A plastic surgery clinic in Turkey has made some rather startling claims which suggest that people who choose to deal with their
hair loss by having a hair transplant might inadvertently cause any lingering migraine problems they have to cease.
Researchers from the SO-EP Aesthetic & Plastic Surgery Clinic in the city of Kayseri, assessed the headaches experienced by six
hair transplant patients in the months following their surgery and found that in all cases their level of suffering dropped from an average 6.6/10 to a zero. Whilst the doctors do not make any conclusive scientific claims on the back of these findings, they wonder if nerve endings were sufficiently altered during surgery to make migraine pain disappear.
Small study group
Alternatively, it could be that this headline-grabbing story is merely one interpretation of the data. Six people in a study group is an astonishingly small number, as most clinical trials involve a far larger group of participants.
Additionally, little is made of the fact that there are multiple reasons that people experience migraines, with key triggers including stress, anxiety, tension and depression. Might it be that the
effects of hair loss on patients' confidence coupled with worrying about their
receding hairline had been the cause of the migraines?
There appear to be other issues with
the findings that need addressing, too: a questionnaire which was sent out to patients asked whether their migraines were professionally diagnosed, but their responses are not readily apparent. Self-diagnosis in studies is often somewhat flawed.
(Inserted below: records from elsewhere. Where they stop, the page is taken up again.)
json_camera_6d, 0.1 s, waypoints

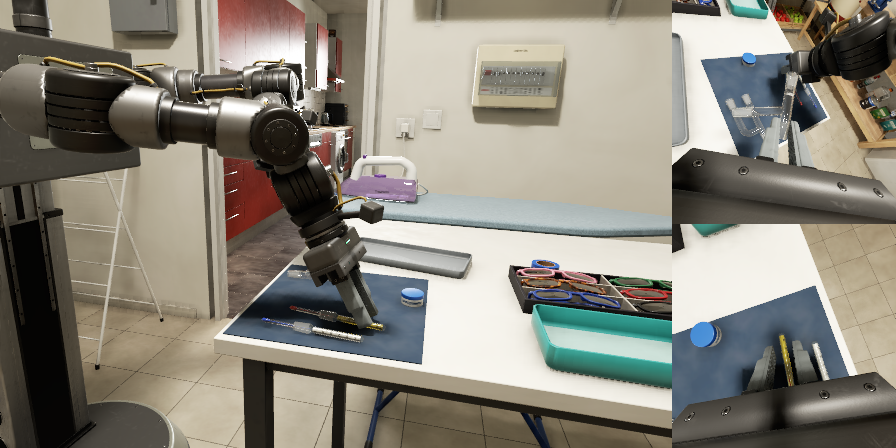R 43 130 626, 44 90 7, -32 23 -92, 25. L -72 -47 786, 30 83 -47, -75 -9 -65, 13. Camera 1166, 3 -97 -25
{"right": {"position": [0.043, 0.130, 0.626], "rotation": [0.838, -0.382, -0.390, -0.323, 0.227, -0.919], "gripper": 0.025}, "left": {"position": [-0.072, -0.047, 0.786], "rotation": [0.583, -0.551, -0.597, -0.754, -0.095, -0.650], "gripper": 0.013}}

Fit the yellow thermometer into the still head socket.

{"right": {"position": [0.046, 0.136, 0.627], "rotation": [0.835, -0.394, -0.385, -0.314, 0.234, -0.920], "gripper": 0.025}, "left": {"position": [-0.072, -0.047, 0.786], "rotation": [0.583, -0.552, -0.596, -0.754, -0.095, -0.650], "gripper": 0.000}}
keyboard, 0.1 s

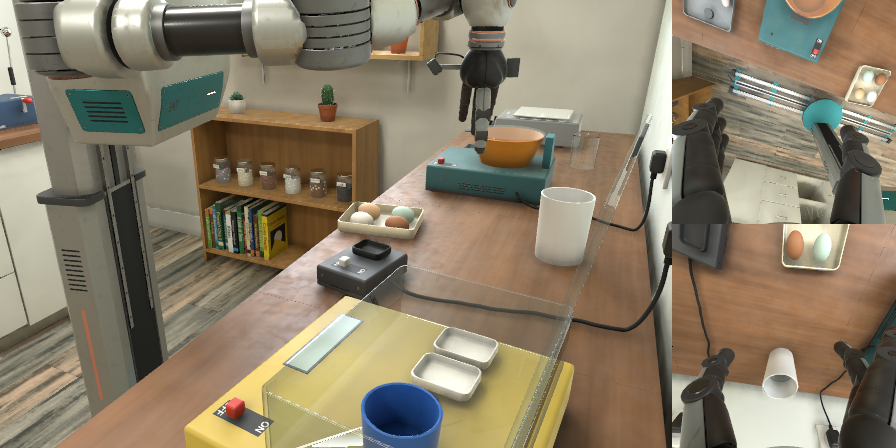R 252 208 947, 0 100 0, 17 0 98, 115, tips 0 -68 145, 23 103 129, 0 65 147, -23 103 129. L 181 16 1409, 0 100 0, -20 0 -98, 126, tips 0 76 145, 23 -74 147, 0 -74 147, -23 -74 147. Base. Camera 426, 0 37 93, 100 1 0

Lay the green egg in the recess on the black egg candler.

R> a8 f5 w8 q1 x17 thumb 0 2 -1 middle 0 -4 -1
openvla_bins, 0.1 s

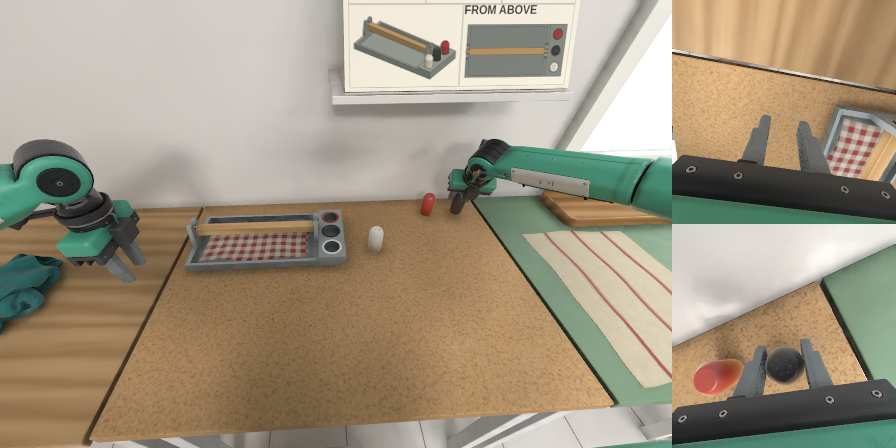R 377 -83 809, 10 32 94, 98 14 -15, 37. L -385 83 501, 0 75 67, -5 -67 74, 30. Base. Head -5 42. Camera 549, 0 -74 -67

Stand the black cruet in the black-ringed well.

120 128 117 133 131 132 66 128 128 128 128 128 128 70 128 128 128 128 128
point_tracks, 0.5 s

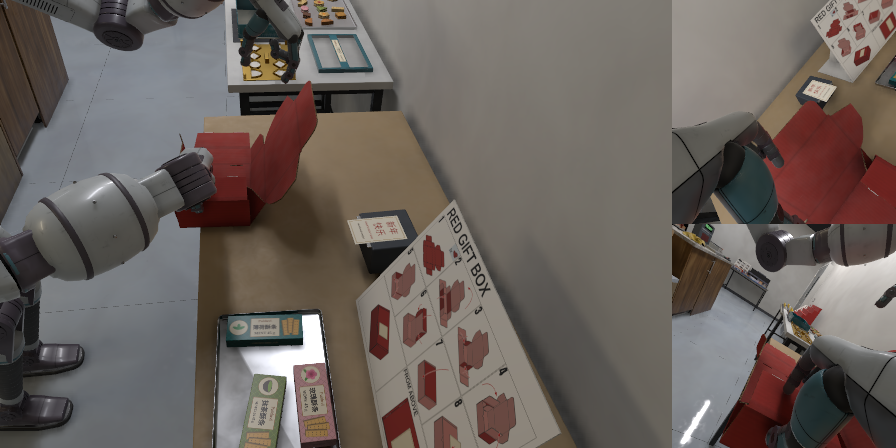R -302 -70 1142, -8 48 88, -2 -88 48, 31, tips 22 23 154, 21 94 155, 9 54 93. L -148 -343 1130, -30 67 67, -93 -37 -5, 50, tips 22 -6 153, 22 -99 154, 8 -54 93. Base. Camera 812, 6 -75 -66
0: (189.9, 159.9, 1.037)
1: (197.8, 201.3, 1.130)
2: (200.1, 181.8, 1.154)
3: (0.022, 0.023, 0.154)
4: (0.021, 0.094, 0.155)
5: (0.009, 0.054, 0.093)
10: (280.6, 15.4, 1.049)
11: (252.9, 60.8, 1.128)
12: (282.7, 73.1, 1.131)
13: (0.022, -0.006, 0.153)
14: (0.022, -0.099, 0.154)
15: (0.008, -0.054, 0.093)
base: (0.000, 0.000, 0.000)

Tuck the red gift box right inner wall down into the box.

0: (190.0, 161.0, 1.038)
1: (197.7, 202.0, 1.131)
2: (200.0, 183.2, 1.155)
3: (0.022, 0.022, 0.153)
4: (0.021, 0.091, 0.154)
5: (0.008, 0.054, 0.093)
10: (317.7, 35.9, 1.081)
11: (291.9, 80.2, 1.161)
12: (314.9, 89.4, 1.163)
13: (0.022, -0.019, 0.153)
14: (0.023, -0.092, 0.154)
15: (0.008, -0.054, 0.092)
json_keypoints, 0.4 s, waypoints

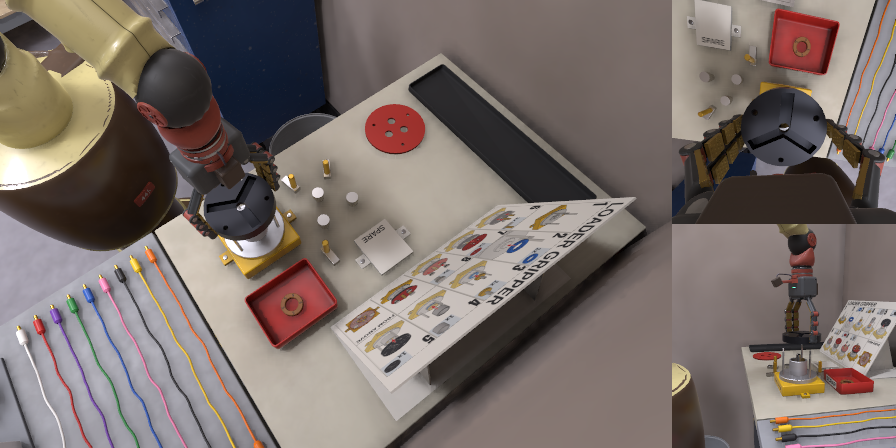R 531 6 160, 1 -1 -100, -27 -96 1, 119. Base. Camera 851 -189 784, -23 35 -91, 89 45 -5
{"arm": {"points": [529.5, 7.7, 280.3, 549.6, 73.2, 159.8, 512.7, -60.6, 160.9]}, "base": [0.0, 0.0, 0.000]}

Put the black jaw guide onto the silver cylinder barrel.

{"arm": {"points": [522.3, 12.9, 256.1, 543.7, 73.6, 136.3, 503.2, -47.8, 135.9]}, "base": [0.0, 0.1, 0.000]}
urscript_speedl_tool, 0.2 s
On top of this, the scientists state that "the most striking part of the study was that the number of migraine patients was low compared with the hair plantation population," (we can assume they mean hair transplant population). Of the 150 people that had hair transplant operations during the period of the study, only six had historical problems with migraines. Interpreting this data, the team wrote in their findings that: "In patients who need hair transplantation, the rate of incidence of migraine may be low."
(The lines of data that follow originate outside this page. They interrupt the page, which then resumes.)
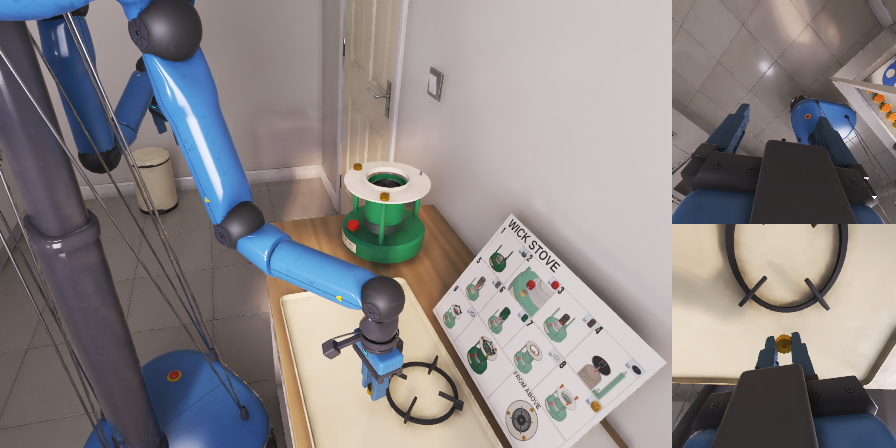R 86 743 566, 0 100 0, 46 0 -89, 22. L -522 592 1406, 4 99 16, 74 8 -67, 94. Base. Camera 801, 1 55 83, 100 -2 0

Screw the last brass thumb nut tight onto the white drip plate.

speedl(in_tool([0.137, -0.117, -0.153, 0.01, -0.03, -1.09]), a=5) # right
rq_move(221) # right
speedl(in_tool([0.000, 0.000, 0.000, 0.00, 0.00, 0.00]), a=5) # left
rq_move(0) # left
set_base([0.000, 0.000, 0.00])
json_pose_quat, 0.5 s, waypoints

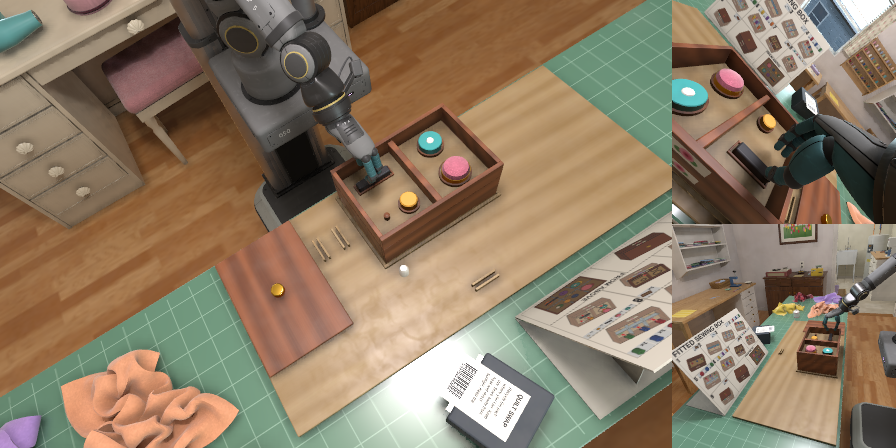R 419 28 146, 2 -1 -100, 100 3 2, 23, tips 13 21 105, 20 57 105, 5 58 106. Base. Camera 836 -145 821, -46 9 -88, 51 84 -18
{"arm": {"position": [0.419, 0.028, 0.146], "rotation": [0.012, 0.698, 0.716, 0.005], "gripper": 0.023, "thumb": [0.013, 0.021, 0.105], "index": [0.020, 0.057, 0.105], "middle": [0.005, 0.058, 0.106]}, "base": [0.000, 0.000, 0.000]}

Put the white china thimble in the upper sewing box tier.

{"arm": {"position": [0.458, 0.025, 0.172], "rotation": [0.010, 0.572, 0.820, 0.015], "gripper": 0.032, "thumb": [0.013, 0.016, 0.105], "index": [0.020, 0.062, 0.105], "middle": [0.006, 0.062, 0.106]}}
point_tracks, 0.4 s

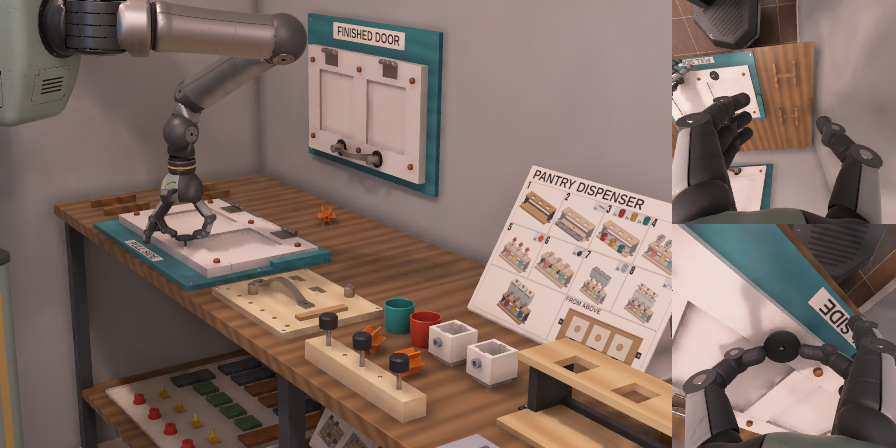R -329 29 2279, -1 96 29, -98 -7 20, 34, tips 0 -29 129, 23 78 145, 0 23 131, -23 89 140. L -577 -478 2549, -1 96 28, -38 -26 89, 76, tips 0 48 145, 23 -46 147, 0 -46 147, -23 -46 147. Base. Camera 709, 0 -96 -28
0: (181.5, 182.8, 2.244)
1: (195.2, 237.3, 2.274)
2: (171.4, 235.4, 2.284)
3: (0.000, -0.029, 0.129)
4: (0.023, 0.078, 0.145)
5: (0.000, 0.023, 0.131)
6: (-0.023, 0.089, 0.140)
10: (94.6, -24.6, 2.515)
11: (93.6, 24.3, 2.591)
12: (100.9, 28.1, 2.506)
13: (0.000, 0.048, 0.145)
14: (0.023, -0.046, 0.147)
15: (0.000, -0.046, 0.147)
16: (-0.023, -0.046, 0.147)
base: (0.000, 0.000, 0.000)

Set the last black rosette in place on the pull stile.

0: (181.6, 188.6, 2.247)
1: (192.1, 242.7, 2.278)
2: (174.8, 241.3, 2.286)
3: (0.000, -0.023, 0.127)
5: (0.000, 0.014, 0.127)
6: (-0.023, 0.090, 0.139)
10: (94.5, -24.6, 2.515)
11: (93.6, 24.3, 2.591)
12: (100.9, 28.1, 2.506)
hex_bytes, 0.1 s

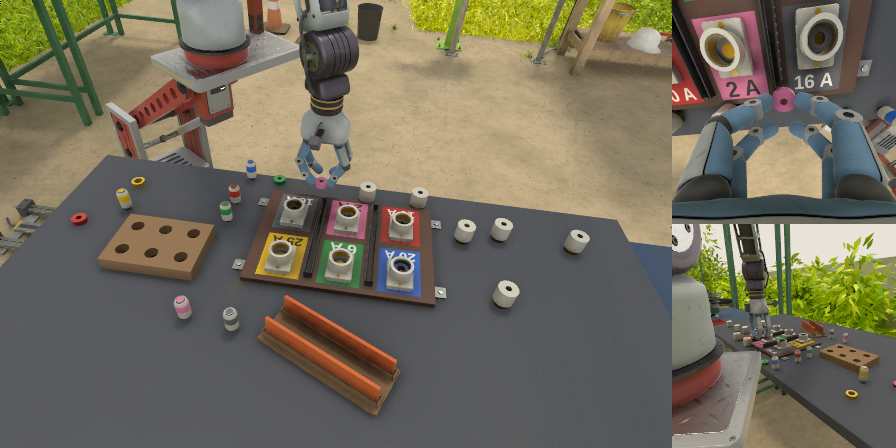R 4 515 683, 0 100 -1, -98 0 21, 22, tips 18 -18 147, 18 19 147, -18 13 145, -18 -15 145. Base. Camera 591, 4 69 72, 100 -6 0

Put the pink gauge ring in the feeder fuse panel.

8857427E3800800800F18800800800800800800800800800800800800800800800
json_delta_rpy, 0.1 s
But the doctors may simply have overlooked some basic truths about migraines and hair transplants. According to the
NHS, 'Migraine is a common health condition, affecting around one in every five women and around one in every 15 men'. This means that most migraine sufferers are women, whilst the majority of patients who undergo hair restoration surgery are men. Of the six volunteers who took part in their research, five were men experiencing
male pattern baldness whilst only one was a woman. She was having the operation to combat
alopecia areata - a somewhat unusual step.
Drastic solution
Although there is no cure for migraines, having hair transplant surgery to relieve them seems like a rather drastic solution; the NHS currently advises lying in a darkened room or sleeping during an attack, and notes that many sufferers use over-the-counter painkillers, such as paracetamol, aspirin or ibuprofen. Having one to deal with a
hair loss condition such as male pattern baldness, however, can make more sense in some cases.
Firstly, it is important to understand that
not everybody is suitable for a hair transplant; those with extensive areas of baldness may not have the necessary amount, or quality, of donor hair - the hairs at the back and sides of the head excavated and re-grafted during the procedure - for the operation to be worthwhile.
This is one of the key reasons it is not usually offered in cases of autoimmune alopecia, which can cause anything from small bald spots to total hair loss from head to toe. Whilst treatments for the most severe forms - Alopecia Totalis and Alopecia Universalis - are still in development,
alopecia areata treatment is already available for suitable over 16s.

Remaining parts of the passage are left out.